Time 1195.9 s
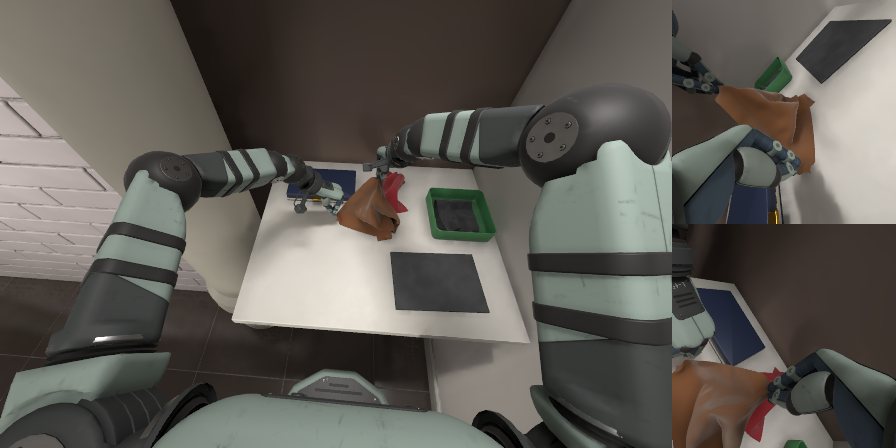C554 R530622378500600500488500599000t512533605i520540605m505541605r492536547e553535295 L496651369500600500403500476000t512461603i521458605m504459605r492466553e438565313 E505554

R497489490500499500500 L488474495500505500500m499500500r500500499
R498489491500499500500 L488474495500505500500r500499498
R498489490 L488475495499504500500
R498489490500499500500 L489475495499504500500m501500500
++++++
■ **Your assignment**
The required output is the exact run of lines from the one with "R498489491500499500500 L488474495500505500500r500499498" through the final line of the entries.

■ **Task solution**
R498489491500499500500 L488474495500505500500r500499498
R498489490 L488475495499504500500
R498489490500499500500 L489475495499504500500m501500500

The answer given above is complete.